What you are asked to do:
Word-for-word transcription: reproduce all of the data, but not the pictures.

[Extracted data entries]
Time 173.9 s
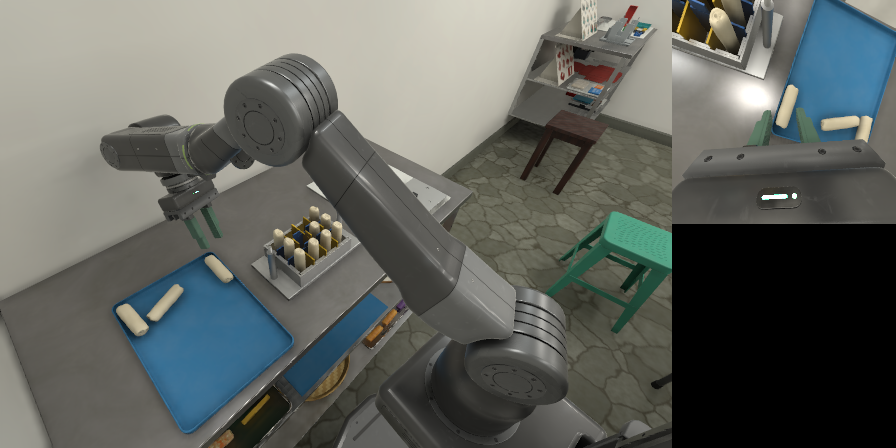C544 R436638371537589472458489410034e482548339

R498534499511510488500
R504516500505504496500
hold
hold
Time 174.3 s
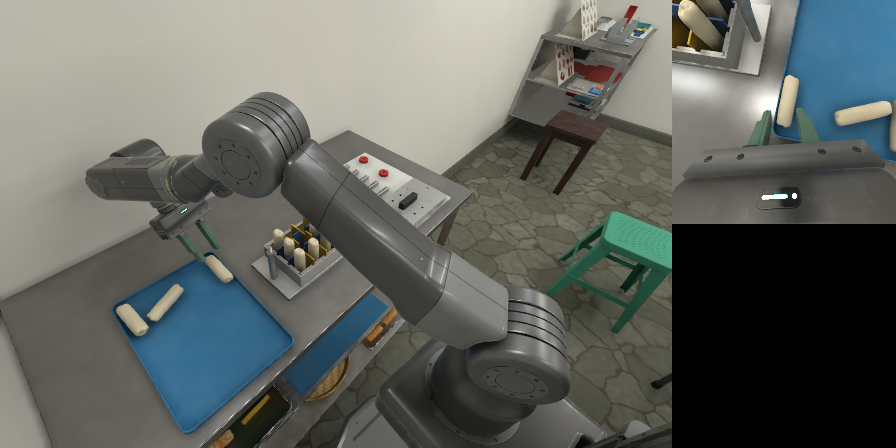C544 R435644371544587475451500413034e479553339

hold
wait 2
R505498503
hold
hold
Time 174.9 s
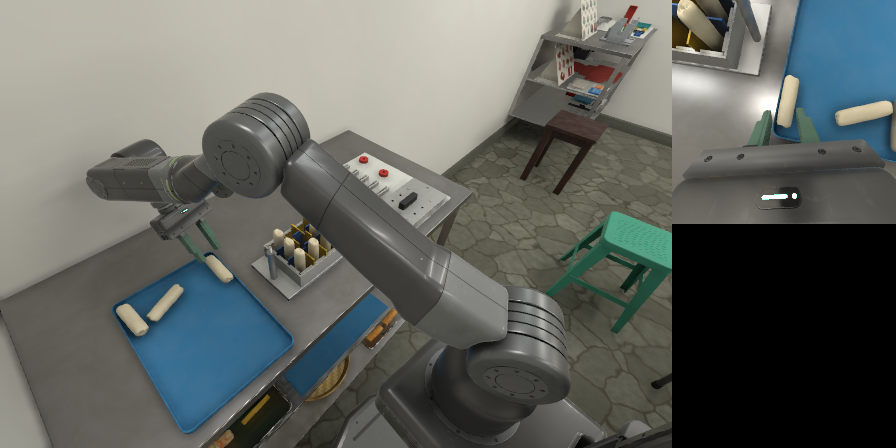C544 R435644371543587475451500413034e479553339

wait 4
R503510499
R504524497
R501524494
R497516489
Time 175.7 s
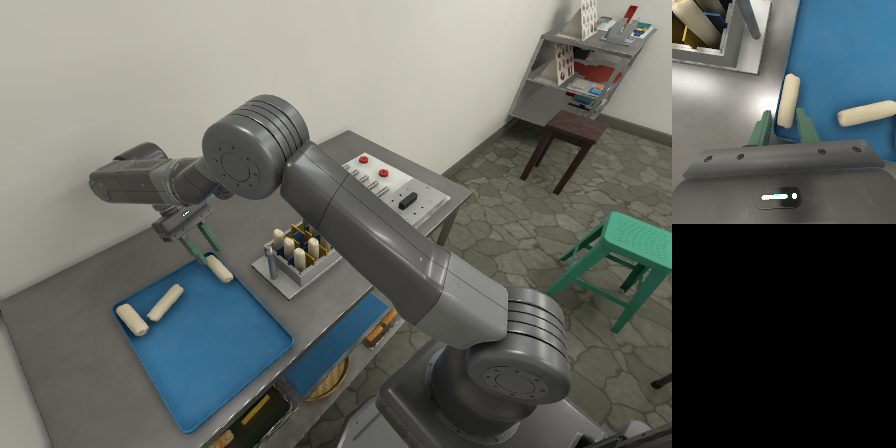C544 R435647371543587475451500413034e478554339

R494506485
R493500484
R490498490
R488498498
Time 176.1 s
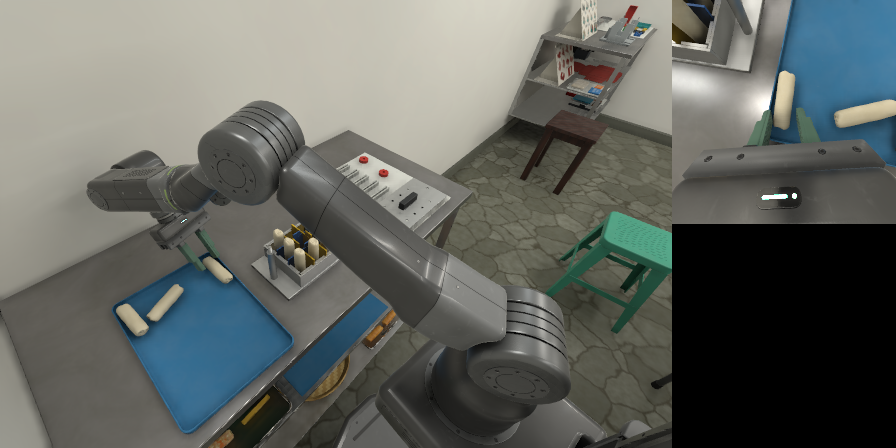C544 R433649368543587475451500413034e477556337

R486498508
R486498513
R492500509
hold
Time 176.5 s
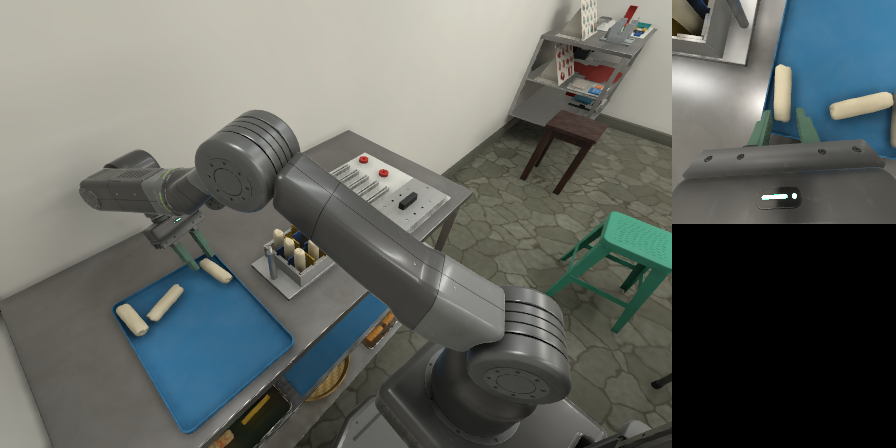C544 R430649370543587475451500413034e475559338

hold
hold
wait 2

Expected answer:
Time 173.9 s
C544 R436638371537589472458489410034e482548339

R498534499511510488500
R504516500505504496500
hold
hold
Time 174.3 s
C544 R435644371544587475451500413034e479553339

hold
wait 2
R505498503
hold
hold
Time 174.9 s
C544 R435644371543587475451500413034e479553339

wait 4
R503510499
R504524497
R501524494
R497516489
Time 175.7 s
C544 R435647371543587475451500413034e478554339

R494506485
R493500484
R490498490
R488498498
Time 176.1 s
C544 R433649368543587475451500413034e477556337

R486498508
R486498513
R492500509
hold
Time 176.5 s
C544 R430649370543587475451500413034e475559338

hold
hold
wait 2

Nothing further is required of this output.